Nsys hanging on slurm cluster

I’m attempting to use Nsight Systems on our Slurm cluster, however it appears to hang after the execution while writing the profile file using 2022.3 and later

I’m running the following:

srun -n 1 -t 00:01:00 --pty nsys profile echo "hello"

This works on 2022.2.1, but on 2022.3.4 and all later versions, it prints

hello
Generating '/tmp/nsys-report-2cc7.qdstrm'

and then hangs.

Modifying the TMPDIR directory (as suggested in Troubleshooting) does not appear to help.

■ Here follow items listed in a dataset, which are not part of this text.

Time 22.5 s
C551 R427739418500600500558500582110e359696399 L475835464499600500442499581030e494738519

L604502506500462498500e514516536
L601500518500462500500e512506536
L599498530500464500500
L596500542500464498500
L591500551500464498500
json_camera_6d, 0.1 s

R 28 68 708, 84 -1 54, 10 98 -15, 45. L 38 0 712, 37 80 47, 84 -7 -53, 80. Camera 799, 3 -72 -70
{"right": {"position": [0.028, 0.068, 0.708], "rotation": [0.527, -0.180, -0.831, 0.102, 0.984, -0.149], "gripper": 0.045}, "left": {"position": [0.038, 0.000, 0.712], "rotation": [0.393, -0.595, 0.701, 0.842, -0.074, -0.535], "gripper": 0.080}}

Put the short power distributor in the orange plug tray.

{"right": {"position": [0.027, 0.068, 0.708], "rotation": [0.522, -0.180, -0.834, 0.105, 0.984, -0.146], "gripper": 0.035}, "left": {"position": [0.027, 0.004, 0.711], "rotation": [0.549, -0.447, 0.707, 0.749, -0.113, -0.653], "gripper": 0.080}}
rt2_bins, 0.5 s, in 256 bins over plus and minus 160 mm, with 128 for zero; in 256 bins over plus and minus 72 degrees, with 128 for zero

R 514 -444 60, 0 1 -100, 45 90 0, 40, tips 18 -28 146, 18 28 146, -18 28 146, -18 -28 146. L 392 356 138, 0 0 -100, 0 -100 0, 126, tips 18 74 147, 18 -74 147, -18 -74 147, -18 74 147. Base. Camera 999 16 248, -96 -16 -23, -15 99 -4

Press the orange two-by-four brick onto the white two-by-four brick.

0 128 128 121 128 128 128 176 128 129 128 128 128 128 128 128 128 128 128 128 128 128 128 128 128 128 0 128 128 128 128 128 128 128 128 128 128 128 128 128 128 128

Any suggestions for things I might try?

1 Like

@ztasoulas, I think we have seen this before. Can you give an answer?

1 Like

@simonbyrne1 Could you please try running with --sample=none and --cpuctxsw=none and see if that doesn’t result in a hang?

srun -n 1 -t 00:01:00 --pty nsys profile --sample=none --cpuctxsw=none echo "hello"

Yes, that works correctly.

However if I drop either of the flags, it does hang.

Ok, thanks for confirming!
This is a known bug that we have fixed internally. The fix will be available in an upcoming release.

The workaround for the time being is to set both aforementioned flags to none, that will lead though to CPU backtrace and scheduling activity not being collected.

Good to know, thank you!

1 Like

This topic was automatically closed 14 days after the last reply. New replies are no longer allowed.